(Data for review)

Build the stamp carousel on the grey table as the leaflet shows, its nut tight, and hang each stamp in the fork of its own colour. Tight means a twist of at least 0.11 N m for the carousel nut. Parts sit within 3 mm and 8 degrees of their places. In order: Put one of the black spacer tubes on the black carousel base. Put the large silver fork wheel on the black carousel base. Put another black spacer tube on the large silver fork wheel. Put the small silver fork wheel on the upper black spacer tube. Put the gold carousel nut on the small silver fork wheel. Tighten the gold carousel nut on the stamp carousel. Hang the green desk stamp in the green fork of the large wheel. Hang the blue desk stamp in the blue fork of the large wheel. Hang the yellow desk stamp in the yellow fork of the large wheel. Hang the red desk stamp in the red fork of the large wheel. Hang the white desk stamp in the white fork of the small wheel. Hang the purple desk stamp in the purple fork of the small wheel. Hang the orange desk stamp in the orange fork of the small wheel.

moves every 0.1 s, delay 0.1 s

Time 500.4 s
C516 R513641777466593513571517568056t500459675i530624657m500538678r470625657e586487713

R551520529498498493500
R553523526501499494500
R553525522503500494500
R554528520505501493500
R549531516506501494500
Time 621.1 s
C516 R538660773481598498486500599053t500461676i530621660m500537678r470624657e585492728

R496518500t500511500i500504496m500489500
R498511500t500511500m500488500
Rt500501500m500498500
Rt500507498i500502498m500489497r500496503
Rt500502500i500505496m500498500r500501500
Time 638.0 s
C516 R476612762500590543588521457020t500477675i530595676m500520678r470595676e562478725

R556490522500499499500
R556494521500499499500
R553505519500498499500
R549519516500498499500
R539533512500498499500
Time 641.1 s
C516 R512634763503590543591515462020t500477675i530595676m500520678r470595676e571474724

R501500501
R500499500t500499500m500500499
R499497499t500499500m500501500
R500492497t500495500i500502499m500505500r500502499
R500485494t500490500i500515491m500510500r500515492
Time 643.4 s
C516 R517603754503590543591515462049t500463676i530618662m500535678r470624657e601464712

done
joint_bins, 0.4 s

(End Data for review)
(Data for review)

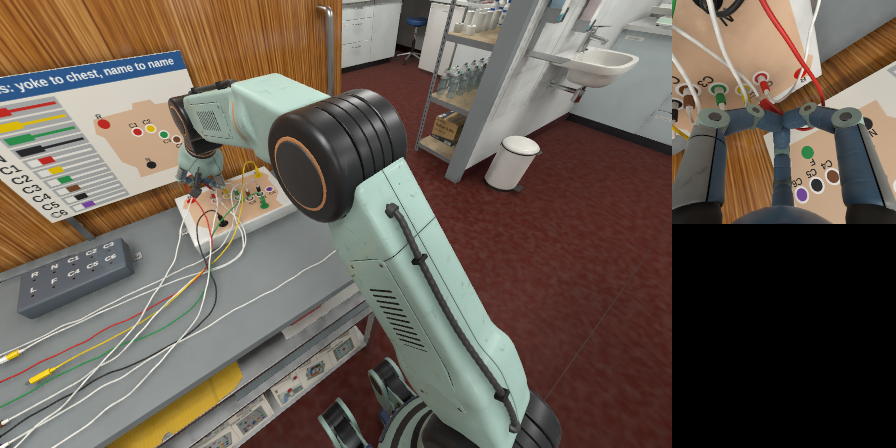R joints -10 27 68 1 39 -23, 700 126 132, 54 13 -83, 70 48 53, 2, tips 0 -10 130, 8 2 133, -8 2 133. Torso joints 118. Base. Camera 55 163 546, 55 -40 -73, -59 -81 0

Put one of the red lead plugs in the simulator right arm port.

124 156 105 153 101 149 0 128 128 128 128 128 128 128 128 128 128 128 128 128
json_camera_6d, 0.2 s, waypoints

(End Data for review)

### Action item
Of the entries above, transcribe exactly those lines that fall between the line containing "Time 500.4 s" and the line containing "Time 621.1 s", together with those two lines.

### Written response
Time 500.4 s
C516 R513641777466593513571517568056t500459675i530624657m500538678r470625657e586487713

R551520529498498493500
R553523526501499494500
R553525522503500494500
R554528520505501493500
R549531516506501494500
Time 621.1 s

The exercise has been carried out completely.